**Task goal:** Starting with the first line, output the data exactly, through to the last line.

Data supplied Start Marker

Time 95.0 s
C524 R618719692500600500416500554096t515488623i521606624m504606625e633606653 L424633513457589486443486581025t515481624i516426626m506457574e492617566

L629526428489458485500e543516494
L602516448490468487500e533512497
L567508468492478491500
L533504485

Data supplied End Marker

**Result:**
Time 95.0 s
C524 R618719692500600500416500554096t515488623i521606624m504606625e633606653 L424633513457589486443486581025t515481624i516426626m506457574e492617566

L629526428489458485500e543516494
L602516448490468487500e533512497
L567508468492478491500
L533504485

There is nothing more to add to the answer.